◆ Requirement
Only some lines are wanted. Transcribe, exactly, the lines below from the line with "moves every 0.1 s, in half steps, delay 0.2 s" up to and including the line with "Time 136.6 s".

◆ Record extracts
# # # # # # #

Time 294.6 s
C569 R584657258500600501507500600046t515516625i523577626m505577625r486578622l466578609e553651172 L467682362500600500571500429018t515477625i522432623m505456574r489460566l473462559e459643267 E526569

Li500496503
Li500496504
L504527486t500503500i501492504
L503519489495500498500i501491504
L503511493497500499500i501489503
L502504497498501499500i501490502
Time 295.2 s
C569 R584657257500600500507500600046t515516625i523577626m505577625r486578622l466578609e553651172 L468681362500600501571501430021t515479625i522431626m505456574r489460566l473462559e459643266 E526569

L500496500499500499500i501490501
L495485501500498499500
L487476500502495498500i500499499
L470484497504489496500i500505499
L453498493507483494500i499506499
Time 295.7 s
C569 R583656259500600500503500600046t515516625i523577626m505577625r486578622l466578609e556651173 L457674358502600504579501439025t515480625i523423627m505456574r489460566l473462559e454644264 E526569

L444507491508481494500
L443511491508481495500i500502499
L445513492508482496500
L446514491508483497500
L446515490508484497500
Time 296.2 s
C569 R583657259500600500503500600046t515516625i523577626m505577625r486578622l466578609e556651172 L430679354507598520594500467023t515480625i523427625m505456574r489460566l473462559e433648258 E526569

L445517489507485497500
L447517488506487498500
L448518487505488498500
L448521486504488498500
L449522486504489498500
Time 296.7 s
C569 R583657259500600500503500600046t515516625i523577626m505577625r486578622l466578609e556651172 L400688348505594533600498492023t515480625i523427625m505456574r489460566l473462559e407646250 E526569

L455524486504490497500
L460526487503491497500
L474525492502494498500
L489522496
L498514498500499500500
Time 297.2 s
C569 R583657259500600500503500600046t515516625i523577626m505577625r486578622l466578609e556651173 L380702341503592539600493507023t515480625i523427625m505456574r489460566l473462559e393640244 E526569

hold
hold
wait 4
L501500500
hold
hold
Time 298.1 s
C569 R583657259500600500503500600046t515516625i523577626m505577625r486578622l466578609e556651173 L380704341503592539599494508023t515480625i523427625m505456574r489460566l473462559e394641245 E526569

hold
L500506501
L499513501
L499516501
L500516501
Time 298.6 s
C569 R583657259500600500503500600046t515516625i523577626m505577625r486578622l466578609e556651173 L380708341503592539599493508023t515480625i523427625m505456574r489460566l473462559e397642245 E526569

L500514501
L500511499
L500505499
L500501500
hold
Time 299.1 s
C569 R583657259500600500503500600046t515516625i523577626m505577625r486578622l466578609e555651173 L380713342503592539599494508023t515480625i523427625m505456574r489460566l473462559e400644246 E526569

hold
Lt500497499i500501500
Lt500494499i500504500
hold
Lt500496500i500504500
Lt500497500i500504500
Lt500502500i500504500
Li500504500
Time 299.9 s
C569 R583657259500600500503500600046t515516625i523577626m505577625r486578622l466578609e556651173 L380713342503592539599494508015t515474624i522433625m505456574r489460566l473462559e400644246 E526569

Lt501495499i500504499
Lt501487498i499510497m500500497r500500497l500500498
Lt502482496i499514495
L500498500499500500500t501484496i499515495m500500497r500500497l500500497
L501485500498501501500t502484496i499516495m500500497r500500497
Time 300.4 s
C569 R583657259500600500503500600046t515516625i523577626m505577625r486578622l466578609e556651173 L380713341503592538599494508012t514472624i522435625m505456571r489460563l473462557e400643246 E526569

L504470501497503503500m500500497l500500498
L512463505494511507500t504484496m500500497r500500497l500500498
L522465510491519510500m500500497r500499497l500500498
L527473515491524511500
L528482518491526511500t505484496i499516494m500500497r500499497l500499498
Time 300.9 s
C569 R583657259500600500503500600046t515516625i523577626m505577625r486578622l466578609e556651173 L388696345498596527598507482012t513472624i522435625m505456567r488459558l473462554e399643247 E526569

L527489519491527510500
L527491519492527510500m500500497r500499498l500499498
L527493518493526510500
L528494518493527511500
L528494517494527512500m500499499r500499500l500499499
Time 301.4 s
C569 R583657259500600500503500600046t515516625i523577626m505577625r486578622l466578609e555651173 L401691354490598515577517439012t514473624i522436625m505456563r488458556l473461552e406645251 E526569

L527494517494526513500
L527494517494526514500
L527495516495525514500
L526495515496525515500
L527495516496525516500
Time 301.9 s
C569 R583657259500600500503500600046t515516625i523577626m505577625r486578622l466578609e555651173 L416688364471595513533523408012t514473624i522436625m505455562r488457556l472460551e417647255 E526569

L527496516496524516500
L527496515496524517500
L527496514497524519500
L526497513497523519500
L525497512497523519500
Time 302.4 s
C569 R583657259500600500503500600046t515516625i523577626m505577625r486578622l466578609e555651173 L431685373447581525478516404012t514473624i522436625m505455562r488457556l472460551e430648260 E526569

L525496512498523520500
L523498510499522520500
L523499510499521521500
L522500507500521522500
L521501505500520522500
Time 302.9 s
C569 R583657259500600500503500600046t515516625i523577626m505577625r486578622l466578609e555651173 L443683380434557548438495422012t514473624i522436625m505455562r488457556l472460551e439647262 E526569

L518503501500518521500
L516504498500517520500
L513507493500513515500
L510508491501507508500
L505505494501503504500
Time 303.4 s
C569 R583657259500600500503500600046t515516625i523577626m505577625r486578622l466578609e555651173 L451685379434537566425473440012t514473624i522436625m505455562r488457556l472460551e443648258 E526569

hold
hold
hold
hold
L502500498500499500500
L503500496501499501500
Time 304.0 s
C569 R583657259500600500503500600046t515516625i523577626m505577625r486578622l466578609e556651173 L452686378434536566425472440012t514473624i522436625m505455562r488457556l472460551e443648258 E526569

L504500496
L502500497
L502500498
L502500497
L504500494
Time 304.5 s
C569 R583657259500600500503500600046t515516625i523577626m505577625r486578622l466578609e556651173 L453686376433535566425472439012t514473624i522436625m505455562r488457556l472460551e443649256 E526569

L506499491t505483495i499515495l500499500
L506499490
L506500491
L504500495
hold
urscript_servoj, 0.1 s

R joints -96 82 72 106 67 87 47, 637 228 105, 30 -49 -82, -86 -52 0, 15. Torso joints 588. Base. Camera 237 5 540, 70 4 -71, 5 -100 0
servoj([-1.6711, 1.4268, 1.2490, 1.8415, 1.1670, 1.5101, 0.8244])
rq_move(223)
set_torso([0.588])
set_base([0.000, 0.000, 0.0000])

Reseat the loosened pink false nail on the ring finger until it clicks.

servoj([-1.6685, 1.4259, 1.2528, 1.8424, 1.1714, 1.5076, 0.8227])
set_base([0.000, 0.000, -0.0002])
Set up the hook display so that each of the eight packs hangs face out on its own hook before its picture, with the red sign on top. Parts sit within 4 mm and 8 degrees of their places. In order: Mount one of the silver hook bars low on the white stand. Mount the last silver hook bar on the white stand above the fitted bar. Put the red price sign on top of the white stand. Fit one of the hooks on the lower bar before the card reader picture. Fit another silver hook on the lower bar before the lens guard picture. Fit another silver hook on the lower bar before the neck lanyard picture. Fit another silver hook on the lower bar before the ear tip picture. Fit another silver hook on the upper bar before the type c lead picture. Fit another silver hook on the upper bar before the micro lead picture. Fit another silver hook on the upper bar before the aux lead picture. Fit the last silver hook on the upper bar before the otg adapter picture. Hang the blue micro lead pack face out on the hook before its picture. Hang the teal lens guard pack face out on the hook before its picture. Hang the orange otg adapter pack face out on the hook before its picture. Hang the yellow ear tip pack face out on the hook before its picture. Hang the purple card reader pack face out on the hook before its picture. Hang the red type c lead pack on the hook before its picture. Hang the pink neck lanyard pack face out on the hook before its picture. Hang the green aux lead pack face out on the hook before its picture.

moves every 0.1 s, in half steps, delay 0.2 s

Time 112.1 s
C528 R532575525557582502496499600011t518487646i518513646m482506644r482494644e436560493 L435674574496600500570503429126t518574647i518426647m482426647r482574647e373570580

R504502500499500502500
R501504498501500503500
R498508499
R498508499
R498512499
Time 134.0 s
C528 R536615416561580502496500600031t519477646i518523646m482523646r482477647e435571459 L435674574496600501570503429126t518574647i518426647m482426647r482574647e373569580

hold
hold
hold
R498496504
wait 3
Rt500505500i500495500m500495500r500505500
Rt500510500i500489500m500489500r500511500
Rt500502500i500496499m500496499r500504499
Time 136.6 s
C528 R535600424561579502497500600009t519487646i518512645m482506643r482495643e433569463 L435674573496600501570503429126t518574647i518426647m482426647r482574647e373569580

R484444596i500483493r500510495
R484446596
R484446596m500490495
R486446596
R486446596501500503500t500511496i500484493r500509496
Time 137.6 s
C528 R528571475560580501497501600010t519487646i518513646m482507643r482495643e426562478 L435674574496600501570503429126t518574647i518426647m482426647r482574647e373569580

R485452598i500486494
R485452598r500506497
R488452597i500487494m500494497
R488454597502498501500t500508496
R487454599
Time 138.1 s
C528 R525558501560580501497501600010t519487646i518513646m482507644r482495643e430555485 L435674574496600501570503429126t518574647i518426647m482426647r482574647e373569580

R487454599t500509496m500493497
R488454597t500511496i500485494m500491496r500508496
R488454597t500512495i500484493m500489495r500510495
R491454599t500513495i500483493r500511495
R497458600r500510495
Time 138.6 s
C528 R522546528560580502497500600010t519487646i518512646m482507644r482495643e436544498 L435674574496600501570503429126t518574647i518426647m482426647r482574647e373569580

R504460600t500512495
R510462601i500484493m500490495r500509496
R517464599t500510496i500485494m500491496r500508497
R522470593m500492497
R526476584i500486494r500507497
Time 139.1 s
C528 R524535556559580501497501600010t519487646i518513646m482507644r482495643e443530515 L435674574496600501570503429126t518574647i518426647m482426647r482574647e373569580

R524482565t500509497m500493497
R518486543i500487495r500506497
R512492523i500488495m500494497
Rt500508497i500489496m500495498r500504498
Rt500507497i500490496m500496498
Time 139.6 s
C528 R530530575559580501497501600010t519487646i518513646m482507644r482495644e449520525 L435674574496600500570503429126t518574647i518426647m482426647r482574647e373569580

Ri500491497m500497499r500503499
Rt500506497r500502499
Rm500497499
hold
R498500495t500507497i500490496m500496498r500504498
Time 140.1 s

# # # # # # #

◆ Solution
moves every 0.1 s, in half steps, delay 0.2 s

Time 112.1 s
C528 R532575525557582502496499600011t518487646i518513646m482506644r482494644e436560493 L435674574496600500570503429126t518574647i518426647m482426647r482574647e373570580

R504502500499500502500
R501504498501500503500
R498508499
R498508499
R498512499
Time 134.0 s
C528 R536615416561580502496500600031t519477646i518523646m482523646r482477647e435571459 L435674574496600501570503429126t518574647i518426647m482426647r482574647e373569580

hold
hold
hold
R498496504
wait 3
Rt500505500i500495500m500495500r500505500
Rt500510500i500489500m500489500r500511500
Rt500502500i500496499m500496499r500504499
Time 136.6 s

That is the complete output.